Here is the official Mother Jones ranking of Big Block of Cheese Day ideas, from best to worst:

Kemp’s Ridley Sea Turtle Society: It’s never fully explained what the Kemp’s Ridley Sea Turtle Society wants, but we can probably guess. According to National Geographic, the Kemp’s ridley is “the world’s most endangered sea turtle” and according to the Sea Turtle Conservancy, there are somewhere between 7,000 and 9,000 nesting females left. Their greatest threat is shrimp trawlers, which snare the tiny turtles in their nets. But the turtles are also vulnerable to man-made disaster. Most of the 156 turtles that died as a result of the Deepwater Horizon oil spill were Kemp’s Ridleys, because the spill interfered with the creatures’ nesting habitat. It’s a tragedy that these turtles can only get the government’s attention on “total crackpot day.”

Wolf highway: The plan: “1,800 miles from Yellowstone to the Yukon Territory complete with highway overpasses and no cattle grazing.” Badass! The price: “With contributions and corporate sponsorship, the cost of the taxpayer is only $900 million.” Damn. We have no idea why it costs that much, though, and it seems like something that can be scaled down. Montana and Washington state have already built natural bridges to help animals cross highways at a considerably cheaper rate.

National Institutes of Health research funding for cancer treatment using shark cartilage: Per the American Cancer Society, “Although some laboratory and animal studies have shown that some components in shark cartilage have the ability to slow the growth of new blood vessels, these effects have not been proven in humans. The clinical studies of shark cartilage products published to date have not proven any benefit against cancer.” But the only reason we know this is because someone took the time to study it; there’s no harm in asking the question.

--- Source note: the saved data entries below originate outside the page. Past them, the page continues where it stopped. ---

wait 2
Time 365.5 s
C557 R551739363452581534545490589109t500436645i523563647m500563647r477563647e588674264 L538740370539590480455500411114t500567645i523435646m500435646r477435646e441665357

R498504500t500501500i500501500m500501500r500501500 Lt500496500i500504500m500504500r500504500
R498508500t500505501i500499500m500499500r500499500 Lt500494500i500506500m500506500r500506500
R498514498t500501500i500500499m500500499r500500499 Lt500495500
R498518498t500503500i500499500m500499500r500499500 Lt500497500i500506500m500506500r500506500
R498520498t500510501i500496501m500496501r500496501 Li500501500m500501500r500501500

UFOs: “Something’s heading east in the sky over the Pacific, it’s in and out of our radar, we can’t see it, and it’s up there right now,” says Bob Engler, a member of a group called the United Space Command. It turns out to be an old Soviet satellite. But the larger point stands. As Obama adviser John Podesta and others have argued, the Department of Defense and other government agencies are still cartoonishly secretive about decades-old programs, needlessly sewing the seeds of conspiracy theories. Let the truth come out.

Organization of Cartographers for Social Equality: Dr. John Fallow wants “President Bartlet to aggressively support legislation that would make it mandatory for every public school in America to teach geography using the Peters Projection Map instead of the traditional Mercator.” Dr. Cynthia Sayles adds that “the Mercator Projection has fostered European imperialist attitudes for centuries and created an ethnic bias against a Third World.” The Mercator Projection is seriously skewed, with problematic implications. Its usage had been on the decline well before CJ expressed her surprise. But passing legislation to mandate one map be taught over the other seems like an unnecessary salvo in the fight for control of public schools.

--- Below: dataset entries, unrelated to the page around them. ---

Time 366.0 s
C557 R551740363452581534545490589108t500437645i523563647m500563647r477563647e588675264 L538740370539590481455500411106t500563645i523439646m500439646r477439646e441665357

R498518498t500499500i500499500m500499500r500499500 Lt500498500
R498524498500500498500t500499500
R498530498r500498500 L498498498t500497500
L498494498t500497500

Citizens for DC Statehood: Obviously DC should have voting representation in Congress, and it’s disappointing that the citizens of the nation’s capital can only get an audience with the White House on the designated day for crackpots. But this isn’t something the White House is in a position to address unilaterally. Take it up through the constitutional process, guys.

World Policy Studies: It speaks to the epistemic closure of the Bartlet White House that the Democratic administration’s only exposure to criticism of the World Bank comes in the form of a band of disorganized demonstrators. This was a complete waste of Toby Ziegler’s time.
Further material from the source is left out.